When Congress is finished quibbling over Obama's economic stimulus package, the final cost will still approach $1 trillion. Add that staggering number to the $700 billion in the Troubled Assets Relief Program already being doled out to the nation's financial institutions - and an additional bailout for financial institutions expected to be announced Tuesday, price tag as yet undetermined.
At the same time, critics say, little has been done to address the heart of the economic crisis - the continued failure of millions of so-called "toxic" mortgages that were bought and sold and divvied up into complicated financial investment instruments that have spread throughout the global economy, nudging Wall Street and the world's financial markets over the cliff.
Petersen, a psychologist in private practice, said she and her husband have faced their share of debt - student loans, car payments, credit card debt and a home mortgage - and they found a way to pay it.
"No one bailed me out,'' Petersen said. "And I didn't expect anyone to bail me out."
She said she has tried to instill in her daughters, ages 16 and 19, a sense of personal responsibility when it comes to finances. She points out that her parents were children during the Great Depression, and she learned from their experiences.

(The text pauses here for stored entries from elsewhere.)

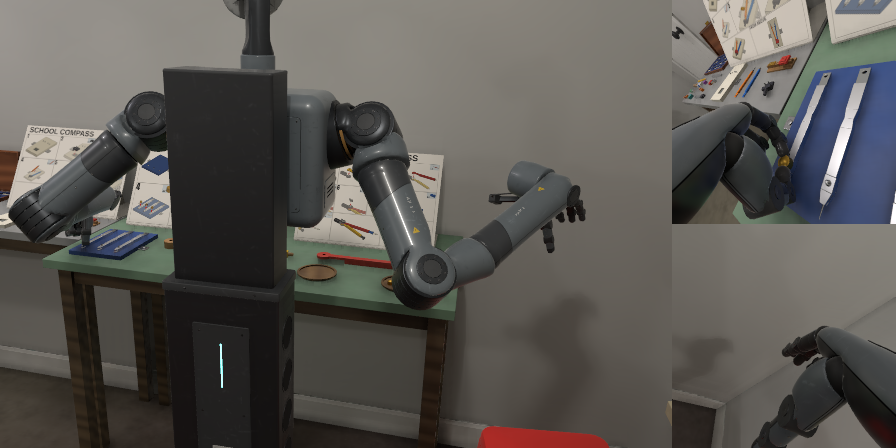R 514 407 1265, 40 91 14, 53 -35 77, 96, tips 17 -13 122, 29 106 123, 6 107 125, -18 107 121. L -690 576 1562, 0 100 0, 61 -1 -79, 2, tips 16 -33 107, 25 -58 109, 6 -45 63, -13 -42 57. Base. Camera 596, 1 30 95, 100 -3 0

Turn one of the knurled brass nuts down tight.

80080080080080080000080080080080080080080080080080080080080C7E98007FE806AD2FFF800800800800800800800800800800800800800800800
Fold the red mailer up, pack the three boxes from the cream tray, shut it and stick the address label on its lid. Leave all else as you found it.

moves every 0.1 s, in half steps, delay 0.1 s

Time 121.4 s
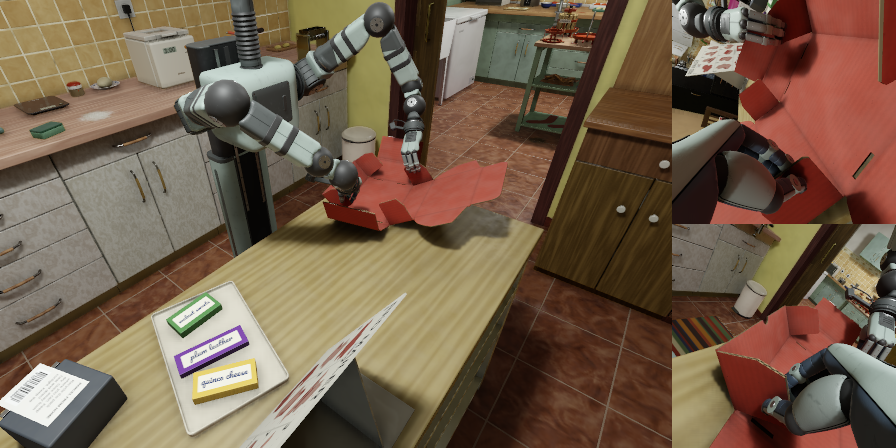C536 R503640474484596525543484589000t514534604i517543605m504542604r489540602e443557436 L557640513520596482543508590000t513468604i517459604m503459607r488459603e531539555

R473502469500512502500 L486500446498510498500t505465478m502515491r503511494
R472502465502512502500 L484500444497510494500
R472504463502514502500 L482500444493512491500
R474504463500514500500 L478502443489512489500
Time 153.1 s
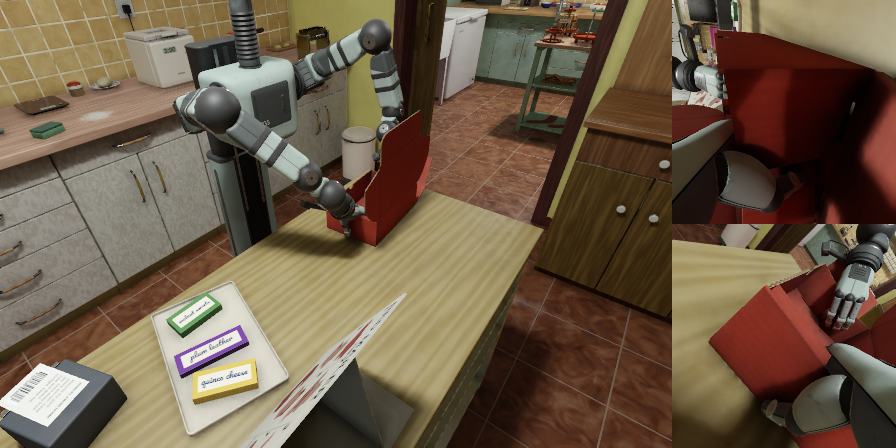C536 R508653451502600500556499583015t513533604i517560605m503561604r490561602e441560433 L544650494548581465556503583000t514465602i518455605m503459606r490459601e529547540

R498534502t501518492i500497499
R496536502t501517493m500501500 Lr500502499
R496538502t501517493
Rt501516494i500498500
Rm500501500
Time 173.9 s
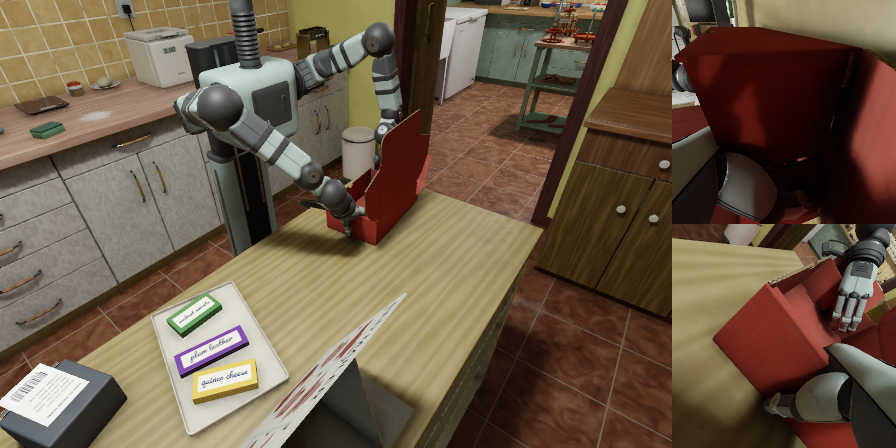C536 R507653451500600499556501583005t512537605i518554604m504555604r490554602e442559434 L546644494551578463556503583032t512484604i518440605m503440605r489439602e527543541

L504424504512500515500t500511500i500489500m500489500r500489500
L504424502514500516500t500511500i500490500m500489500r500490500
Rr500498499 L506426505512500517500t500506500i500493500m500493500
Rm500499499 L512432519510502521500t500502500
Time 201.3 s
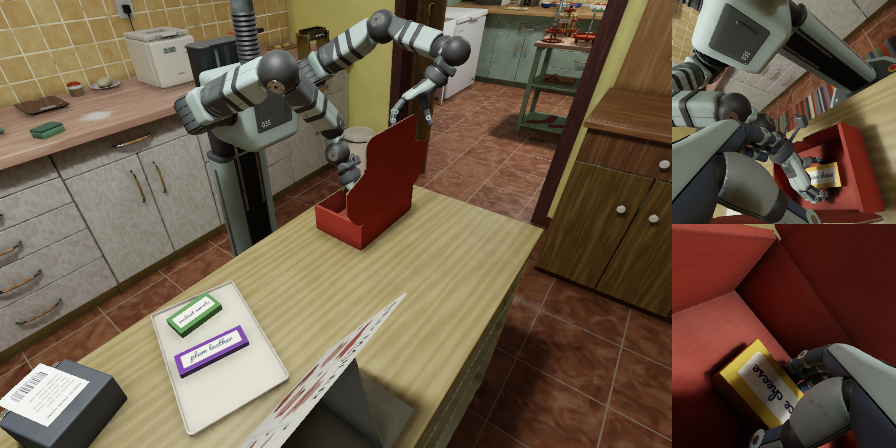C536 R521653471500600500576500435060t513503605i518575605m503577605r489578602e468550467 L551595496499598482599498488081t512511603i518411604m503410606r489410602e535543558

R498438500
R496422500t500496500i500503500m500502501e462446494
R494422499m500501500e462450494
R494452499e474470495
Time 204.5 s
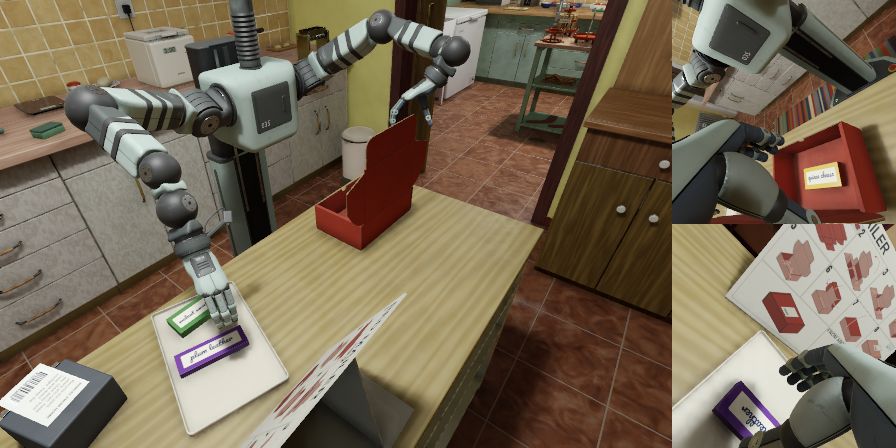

"How did you fix things then? You worked harder. You pulled together with family," Petersen said. "You tighten up. You save instead of spend."
Petersen believes the nation's financial institutions have been given enough help, and it's time for them to use those funds to help fix the economy. Why, she asks, are credit card companies charging borrowers 28 percent interest, while her savings account is paying less than 1 percent in interest?
On the other hand, Petersen supports federal aid for states that need help to assist the growing numbers of the unemployed.
"That's really important to do because that's feeding people, and I think we've got to be able to help states take care of the people. We don't want children suffering," Petersen said. "But sometimes people have to suffer in order to learn."
The dilemma, Petersen acknowledges, is finding the right balance in providing help to those who need it - while not rewarding people for bad behavior.
The moral hazard of bailouts
Economists have a term that covers Petersen's concerns over rewarding irresponsible financial behavior. By definition, "moral hazard" refers to the lack of incentive to guard against risk by someone who has been protected from the consequences. That protection might be provided by an insurance policy, but it could also be provided by a bailout.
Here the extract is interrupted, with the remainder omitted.